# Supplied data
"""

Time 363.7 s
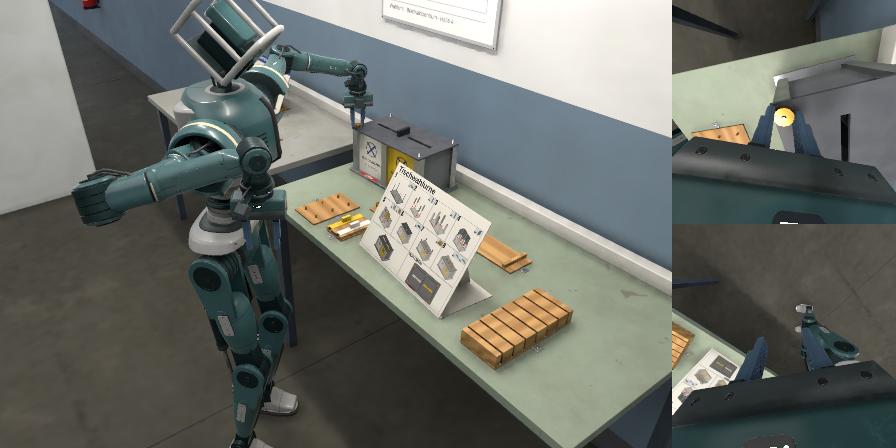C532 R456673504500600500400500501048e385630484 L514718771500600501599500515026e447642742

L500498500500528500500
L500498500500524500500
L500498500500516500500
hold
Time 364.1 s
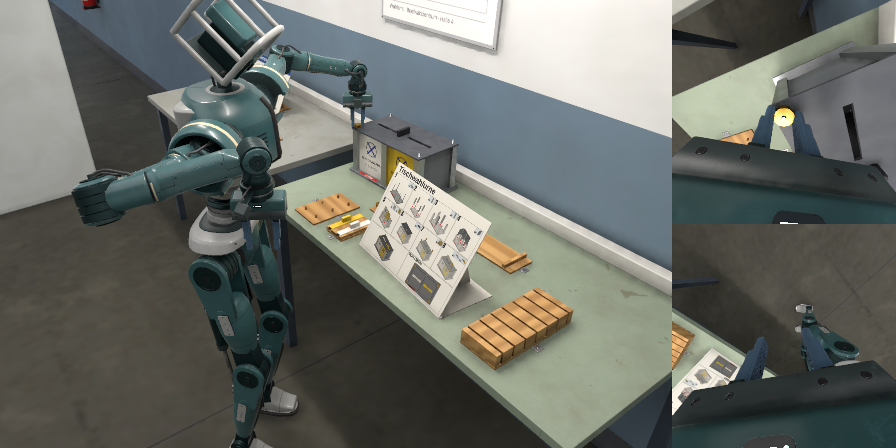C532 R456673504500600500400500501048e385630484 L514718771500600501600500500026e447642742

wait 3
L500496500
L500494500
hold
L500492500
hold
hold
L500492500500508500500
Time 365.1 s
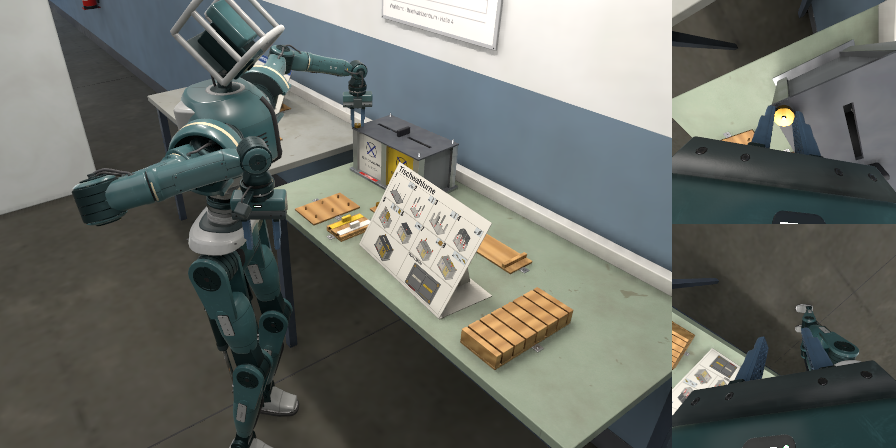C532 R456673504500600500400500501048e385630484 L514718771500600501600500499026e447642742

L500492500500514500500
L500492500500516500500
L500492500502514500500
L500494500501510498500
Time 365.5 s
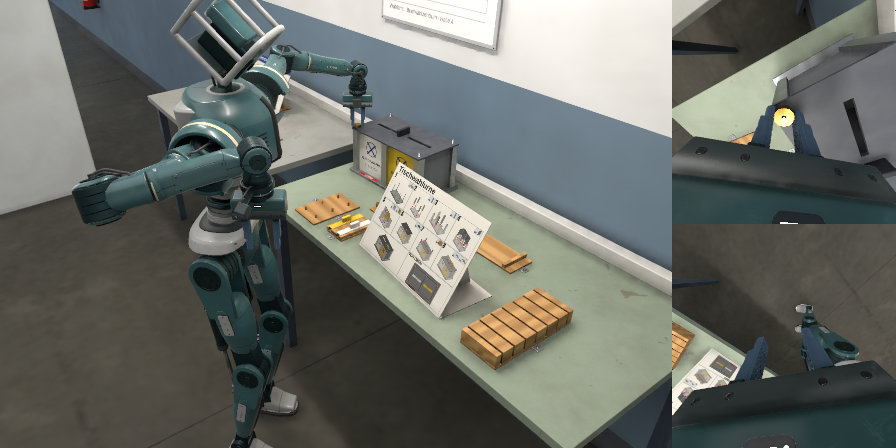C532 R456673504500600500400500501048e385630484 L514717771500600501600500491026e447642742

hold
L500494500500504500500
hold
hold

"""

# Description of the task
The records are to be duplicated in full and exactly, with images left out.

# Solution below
Time 363.7 s
C532 R456673504500600500400500501048e385630484 L514718771500600501599500515026e447642742

L500498500500528500500
L500498500500524500500
L500498500500516500500
hold
Time 364.1 s
C532 R456673504500600500400500501048e385630484 L514718771500600501600500500026e447642742

wait 3
L500496500
L500494500
hold
L500492500
hold
hold
L500492500500508500500
Time 365.1 s
C532 R456673504500600500400500501048e385630484 L514718771500600501600500499026e447642742

L500492500500514500500
L500492500500516500500
L500492500502514500500
L500494500501510498500
Time 365.5 s
C532 R456673504500600500400500501048e385630484 L514717771500600501600500491026e447642742

hold
L500494500500504500500
hold
hold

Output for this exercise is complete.